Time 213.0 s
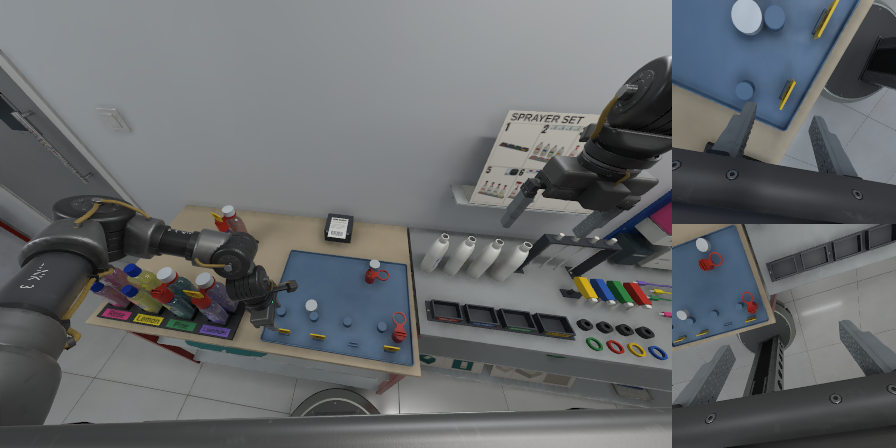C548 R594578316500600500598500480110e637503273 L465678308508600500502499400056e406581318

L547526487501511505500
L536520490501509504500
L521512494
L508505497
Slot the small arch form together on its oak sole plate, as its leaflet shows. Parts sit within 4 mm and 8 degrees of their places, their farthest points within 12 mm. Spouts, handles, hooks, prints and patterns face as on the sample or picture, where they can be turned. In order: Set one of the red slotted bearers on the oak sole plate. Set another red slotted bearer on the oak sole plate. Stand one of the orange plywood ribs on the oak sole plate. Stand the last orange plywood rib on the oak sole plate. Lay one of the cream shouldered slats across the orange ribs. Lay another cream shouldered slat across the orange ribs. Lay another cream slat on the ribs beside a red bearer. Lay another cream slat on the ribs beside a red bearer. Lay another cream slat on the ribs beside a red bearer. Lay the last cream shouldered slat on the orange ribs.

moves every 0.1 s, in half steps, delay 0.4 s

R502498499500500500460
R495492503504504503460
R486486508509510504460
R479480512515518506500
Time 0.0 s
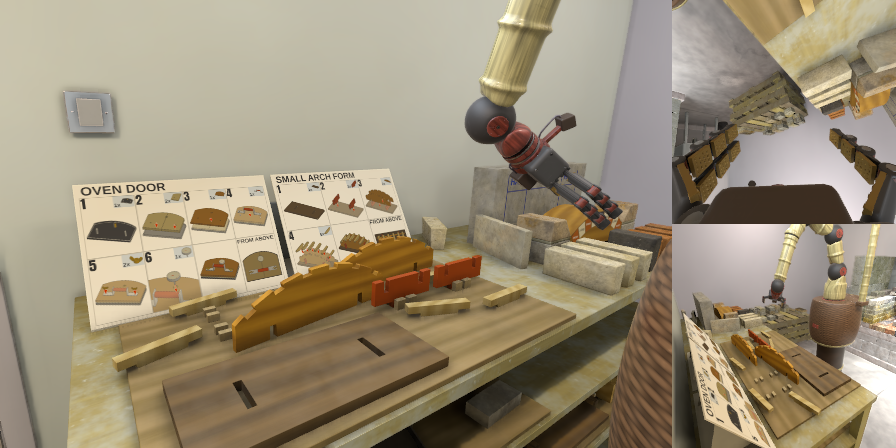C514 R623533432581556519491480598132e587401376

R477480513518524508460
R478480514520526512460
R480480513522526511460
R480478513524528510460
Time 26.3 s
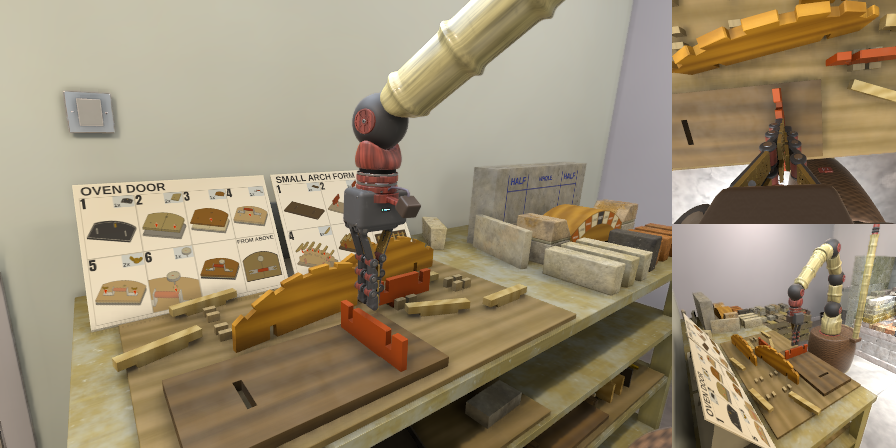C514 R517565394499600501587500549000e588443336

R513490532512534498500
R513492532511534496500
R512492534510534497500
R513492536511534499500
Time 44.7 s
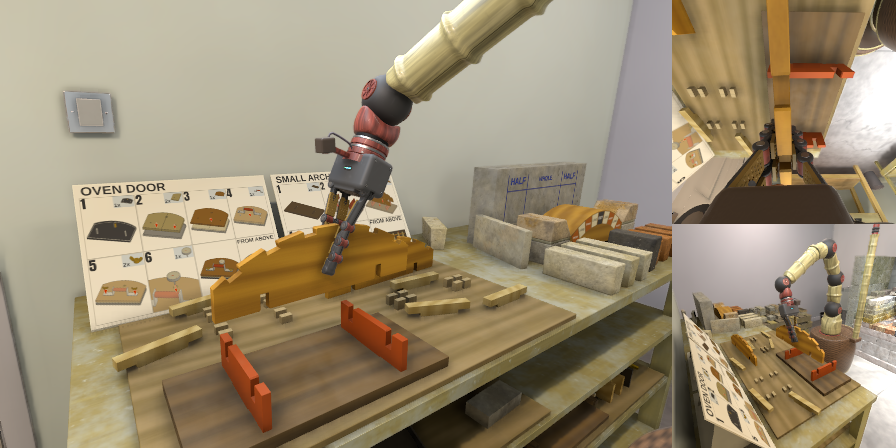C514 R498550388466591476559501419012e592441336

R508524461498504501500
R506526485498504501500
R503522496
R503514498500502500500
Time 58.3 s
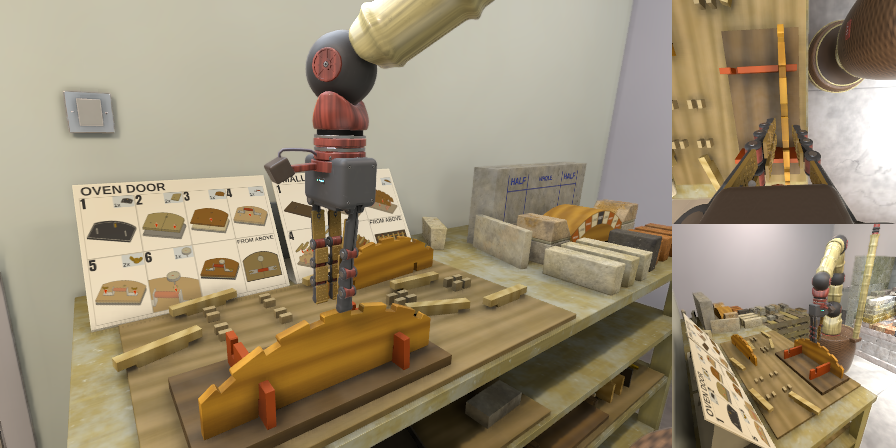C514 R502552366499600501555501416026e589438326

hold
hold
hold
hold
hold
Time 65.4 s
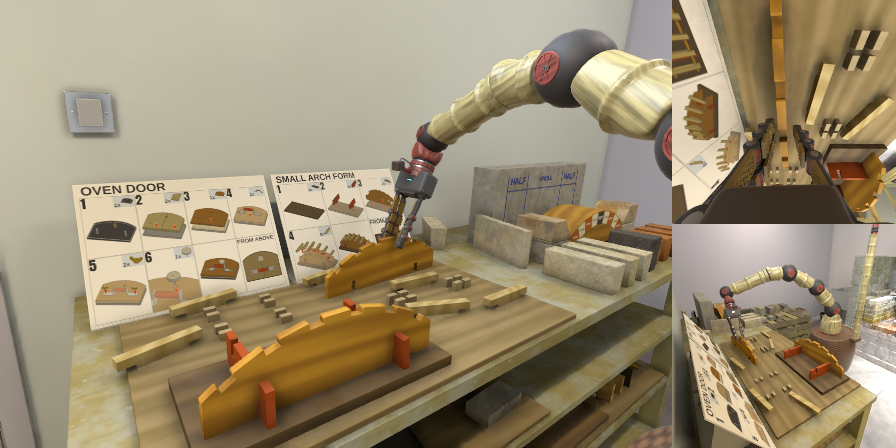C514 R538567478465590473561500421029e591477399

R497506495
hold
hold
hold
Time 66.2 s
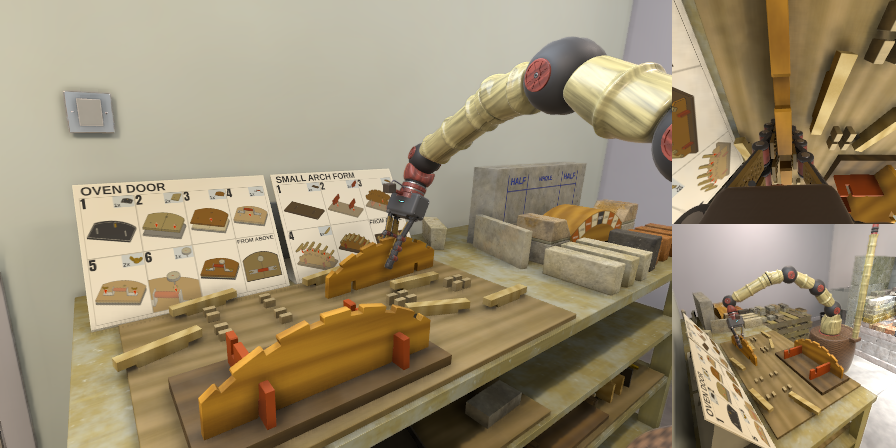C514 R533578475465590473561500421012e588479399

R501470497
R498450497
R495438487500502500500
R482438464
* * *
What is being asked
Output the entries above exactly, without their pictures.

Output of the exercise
Time 213.0 s
C548 R594578316500600500598500480110e637503273 L465678308508600500502499400056e406581318

L547526487501511505500
L536520490501509504500
L521512494
L508505497
Slot the small arch form together on its oak sole plate, as its leaflet shows. Parts sit within 4 mm and 8 degrees of their places, their farthest points within 12 mm. Spouts, handles, hooks, prints and patterns face as on the sample or picture, where they can be turned. In order: Set one of the red slotted bearers on the oak sole plate. Set another red slotted bearer on the oak sole plate. Stand one of the orange plywood ribs on the oak sole plate. Stand the last orange plywood rib on the oak sole plate. Lay one of the cream shouldered slats across the orange ribs. Lay another cream shouldered slat across the orange ribs. Lay another cream slat on the ribs beside a red bearer. Lay another cream slat on the ribs beside a red bearer. Lay another cream slat on the ribs beside a red bearer. Lay the last cream shouldered slat on the orange ribs.

moves every 0.1 s, in half steps, delay 0.4 s

R502498499500500500460
R495492503504504503460
R486486508509510504460
R479480512515518506500
Time 0.0 s
C514 R623533432581556519491480598132e587401376

R477480513518524508460
R478480514520526512460
R480480513522526511460
R480478513524528510460
Time 26.3 s
C514 R517565394499600501587500549000e588443336

R513490532512534498500
R513492532511534496500
R512492534510534497500
R513492536511534499500
Time 44.7 s
C514 R498550388466591476559501419012e592441336

R508524461498504501500
R506526485498504501500
R503522496
R503514498500502500500
Time 58.3 s
C514 R502552366499600501555501416026e589438326

hold
hold
hold
hold
hold
Time 65.4 s
C514 R538567478465590473561500421029e591477399

R497506495
hold
hold
hold
Time 66.2 s
C514 R533578475465590473561500421012e588479399

R501470497
R498450497
R495438487500502500500
R482438464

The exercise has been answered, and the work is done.